= Jerusalem Waqf =

Islamic religious trust for the Al-Aqsa Mosque

The Al-Aqsa area in East Jerusalem, with the golden Dome of the Rock

The Jerusalem Waqf and Al-Aqsa Mosque Affairs Department, (Note: دائرة أوقاف القدس وشؤون المسجد الأقصى; /ar/; המחלקה לענייני הווקף ירושלים ומסגד אל-אקצא) also known as the Jerusalem Waqf, the Jordanian Waqf, or simply the Waqf, is the Jordanian-appointed organization responsible for controlling and managing the current Islamic edifices on the Al-Aqsa mosque compound, located on top of the Temple Mount, in the Old City of Jerusalem, which includes the Dome of the Rock.

The Jerusalem Waqf is guided by a council composed of 18 members and headed by a director, all appointed by Jordan.

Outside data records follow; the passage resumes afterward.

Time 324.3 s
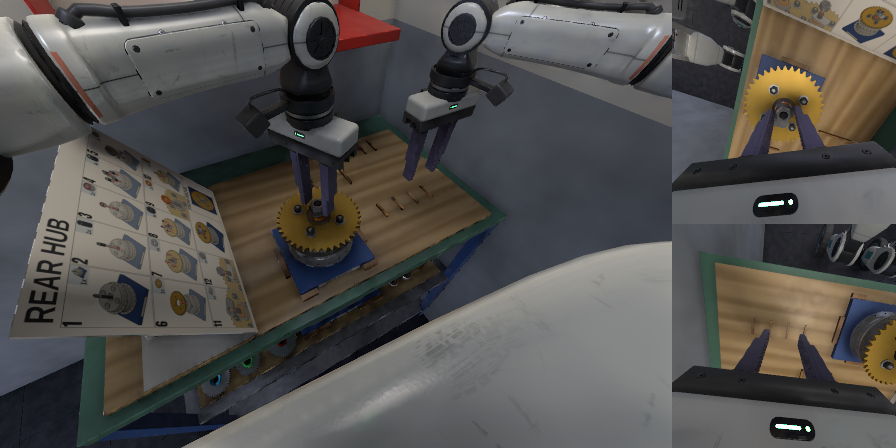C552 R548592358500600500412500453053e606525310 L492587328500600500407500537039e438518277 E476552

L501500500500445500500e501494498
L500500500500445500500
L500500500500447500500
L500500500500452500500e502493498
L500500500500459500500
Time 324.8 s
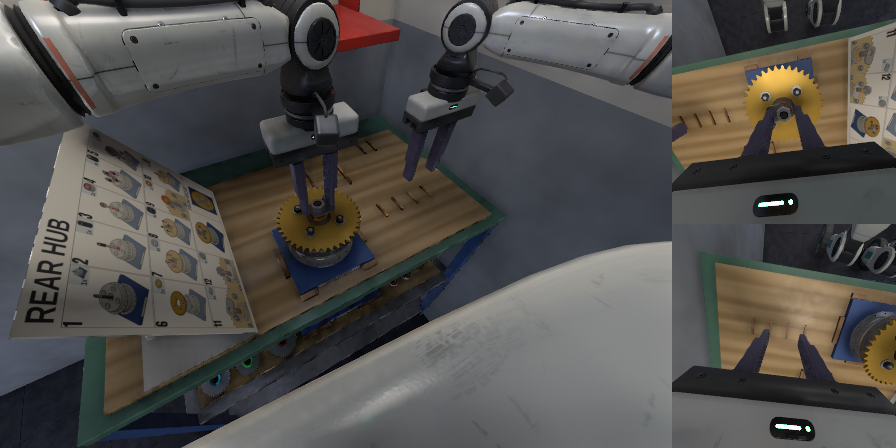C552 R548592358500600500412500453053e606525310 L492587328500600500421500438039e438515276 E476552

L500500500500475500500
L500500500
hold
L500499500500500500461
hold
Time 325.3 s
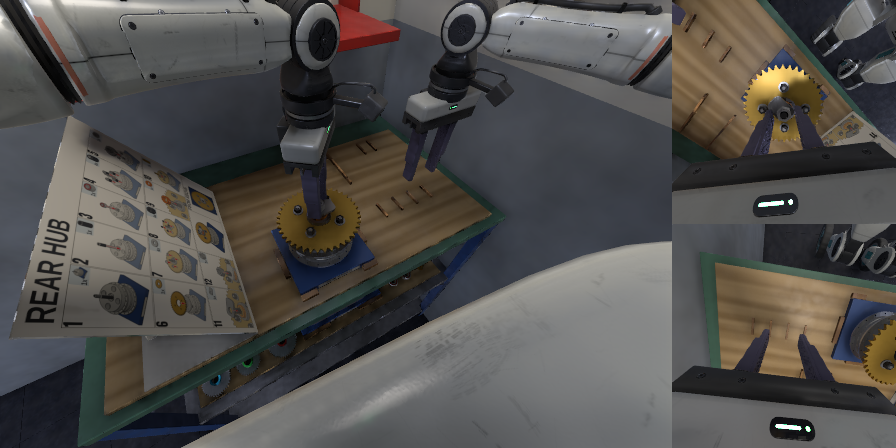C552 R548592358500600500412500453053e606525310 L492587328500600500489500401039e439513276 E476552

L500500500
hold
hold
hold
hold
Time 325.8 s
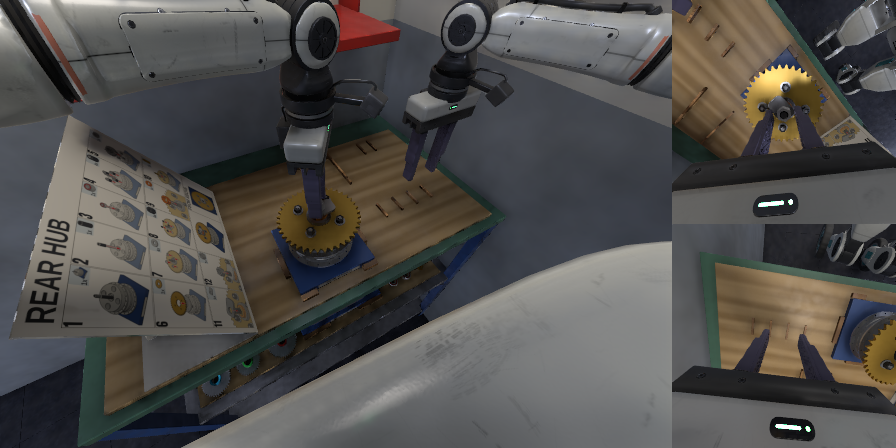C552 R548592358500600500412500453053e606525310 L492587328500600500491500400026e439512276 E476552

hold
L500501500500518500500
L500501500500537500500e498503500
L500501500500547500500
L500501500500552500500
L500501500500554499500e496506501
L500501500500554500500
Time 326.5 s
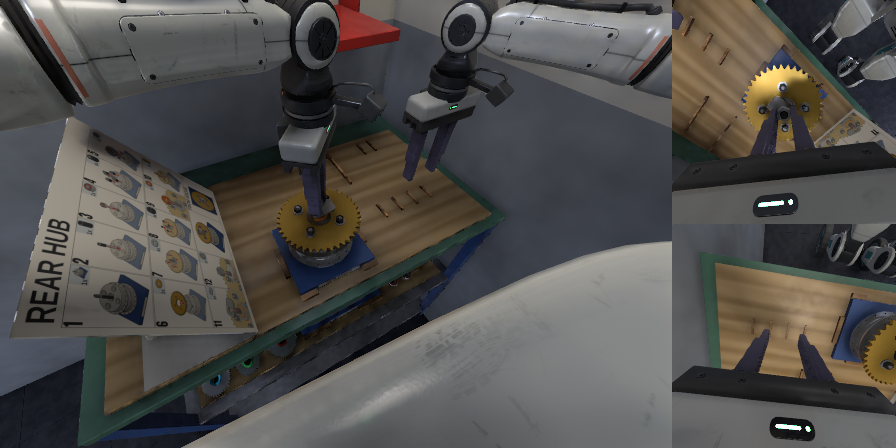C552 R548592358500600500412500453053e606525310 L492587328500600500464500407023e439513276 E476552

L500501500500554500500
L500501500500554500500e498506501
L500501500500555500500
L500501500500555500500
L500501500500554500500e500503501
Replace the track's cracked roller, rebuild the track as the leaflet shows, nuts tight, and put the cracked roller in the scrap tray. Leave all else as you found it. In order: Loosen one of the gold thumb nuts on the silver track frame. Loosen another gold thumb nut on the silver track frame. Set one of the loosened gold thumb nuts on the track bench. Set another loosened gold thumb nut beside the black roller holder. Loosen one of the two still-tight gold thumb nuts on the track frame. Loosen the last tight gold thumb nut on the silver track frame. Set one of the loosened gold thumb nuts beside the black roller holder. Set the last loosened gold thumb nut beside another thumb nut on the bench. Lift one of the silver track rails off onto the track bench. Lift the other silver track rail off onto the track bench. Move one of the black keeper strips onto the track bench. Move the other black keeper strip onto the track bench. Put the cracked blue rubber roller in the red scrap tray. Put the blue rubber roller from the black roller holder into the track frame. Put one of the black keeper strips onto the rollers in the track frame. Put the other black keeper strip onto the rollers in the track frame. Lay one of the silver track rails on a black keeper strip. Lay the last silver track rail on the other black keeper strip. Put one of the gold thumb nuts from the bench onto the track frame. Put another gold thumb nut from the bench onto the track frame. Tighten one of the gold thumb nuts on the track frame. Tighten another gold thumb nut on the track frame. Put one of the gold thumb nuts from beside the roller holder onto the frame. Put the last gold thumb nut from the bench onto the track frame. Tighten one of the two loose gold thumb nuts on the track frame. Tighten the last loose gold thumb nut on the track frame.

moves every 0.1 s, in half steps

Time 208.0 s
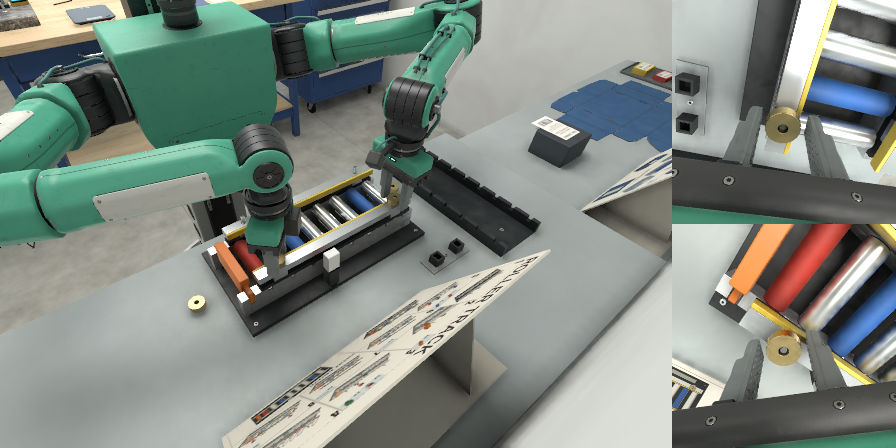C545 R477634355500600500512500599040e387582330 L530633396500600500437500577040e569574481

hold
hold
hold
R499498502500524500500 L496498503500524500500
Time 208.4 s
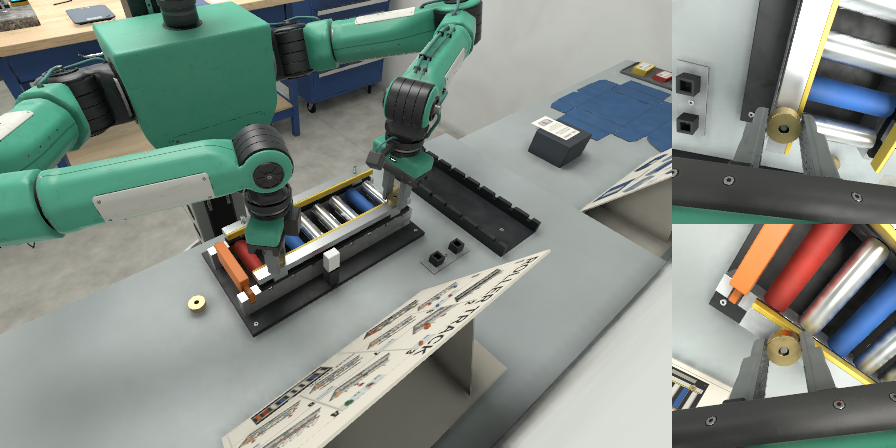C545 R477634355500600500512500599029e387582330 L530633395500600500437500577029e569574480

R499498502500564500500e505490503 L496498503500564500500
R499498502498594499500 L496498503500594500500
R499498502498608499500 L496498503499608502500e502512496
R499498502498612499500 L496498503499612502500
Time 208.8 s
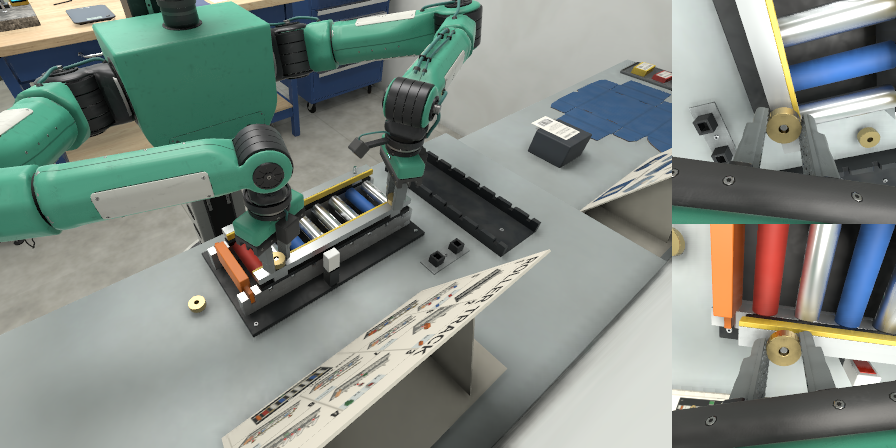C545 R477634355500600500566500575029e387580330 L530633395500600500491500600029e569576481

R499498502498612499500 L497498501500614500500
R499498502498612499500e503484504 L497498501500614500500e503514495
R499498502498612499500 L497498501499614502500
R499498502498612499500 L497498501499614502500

The current director of the Waqf, since 2005, is Sheikh Azzam al-Khatib.

==Name and history==
In Islamic law, a waqf (وَقْف; /ar/), plural awqaf, is an inalienable endowment – typically a building, plot of land or another property that has been dedicated for Muslim religious or charitable purposes. In Ottoman Turkish law, and later under the British Mandate of Palestine, a waqf was defined as usufruct state land (or property) from which the state revenues were assured to religious foundations. The Al-Aqsa Mosque compound in Jerusalem has been administered as a waqf since the Muslim reconquest of the Kingdom of Jerusalem in 1187. By metonymy, the foundation that administers the waqf of Jerusalem has itself come to be known as "the Waqf".

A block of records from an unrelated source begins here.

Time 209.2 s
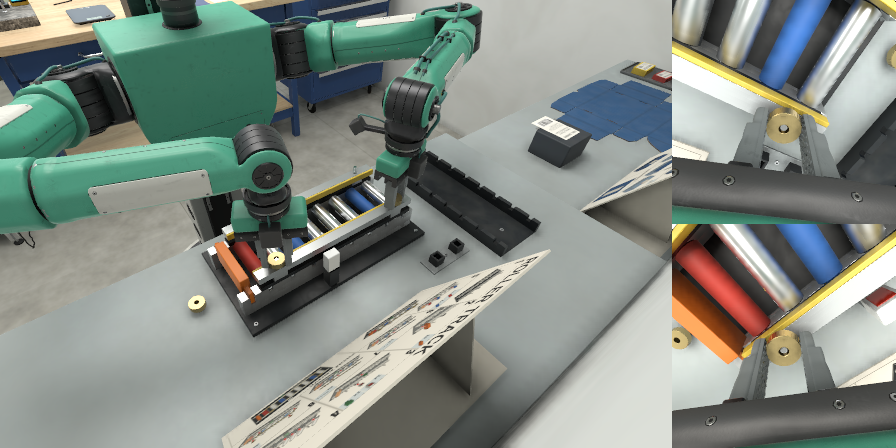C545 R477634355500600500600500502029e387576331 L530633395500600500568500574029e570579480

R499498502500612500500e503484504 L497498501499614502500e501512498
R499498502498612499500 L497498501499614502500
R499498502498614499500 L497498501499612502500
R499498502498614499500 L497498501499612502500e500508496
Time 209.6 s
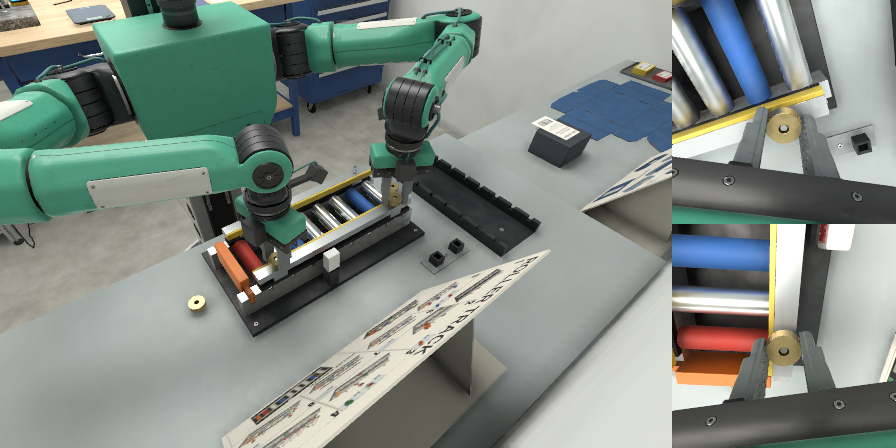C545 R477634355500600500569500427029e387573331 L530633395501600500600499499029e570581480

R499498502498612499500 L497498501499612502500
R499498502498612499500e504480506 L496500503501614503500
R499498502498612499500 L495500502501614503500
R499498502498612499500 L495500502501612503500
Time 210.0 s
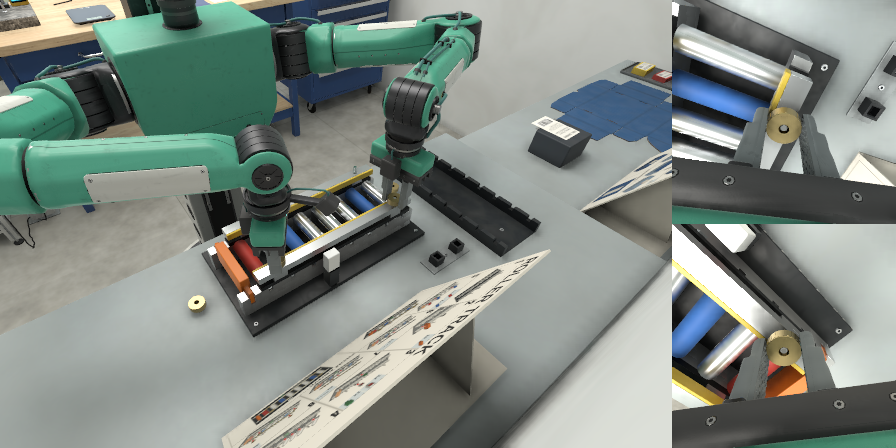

The current version of the Jerusalem Waqf administration was instituted by the Hashemite Kingdom of Jordan after its occupation of the West Bank, including East Jerusalem, during the 1948 Palestine war. Following Israel's capture of the Old City of Jerusalem during the Six-Day War in June 1967, the Jerusalem Waqf remained under Jordanian control, but access to the site was transferred to Israel. As part of the Israel–Jordan peace treaty signed between Israel and Jordan in 1994, many religious sites in Jerusalem, including the Al-Aqsa Mosque, were transferred back to the Jerusalem Foundation.

==Current==
The Jerusalem Waqf is an organ of the Jordanian Ministry of Awqaf Islamic Affairs and Holy Places, which is charged with "implementing the Hashemite custodianship over Islamic and Christian holy sites and endowments and consolidating the historical and legal status quo."

The staff members of the Jerusalem Waqf are Jordanian government employees. It is headed by a director, also picked by the Jordanian government. The current director of the Jerusalem Waqf is Sheikh Azzam al-Khatib, appointed in 2005.

An agreement signed in 2013 between the State of Palestine (represented by Mahmoud Abbas) and Jordan's King Abdullah II recognized Jordan's role in managing the Jerusalem holy sites. This agreement replaced a decades-old verbal agreement.

The Jerusalem Waqf is responsible for administrative matters in the Al-Aqsa Mosque compound. Religious authority on the site, on the other hand, is the responsibility of the Grand Mufti of Jerusalem, appointed by the government of the State of Palestine.

When Israel recaptured the eastern half of Jerusalem in 1967, they made an agreement to allow the Waqf to retain control of the Temple Mount. Because the Waqf considers non-Muslim prayers an affront to Islam, they forbid non-Muslims to recite prayers on the Temple Mount.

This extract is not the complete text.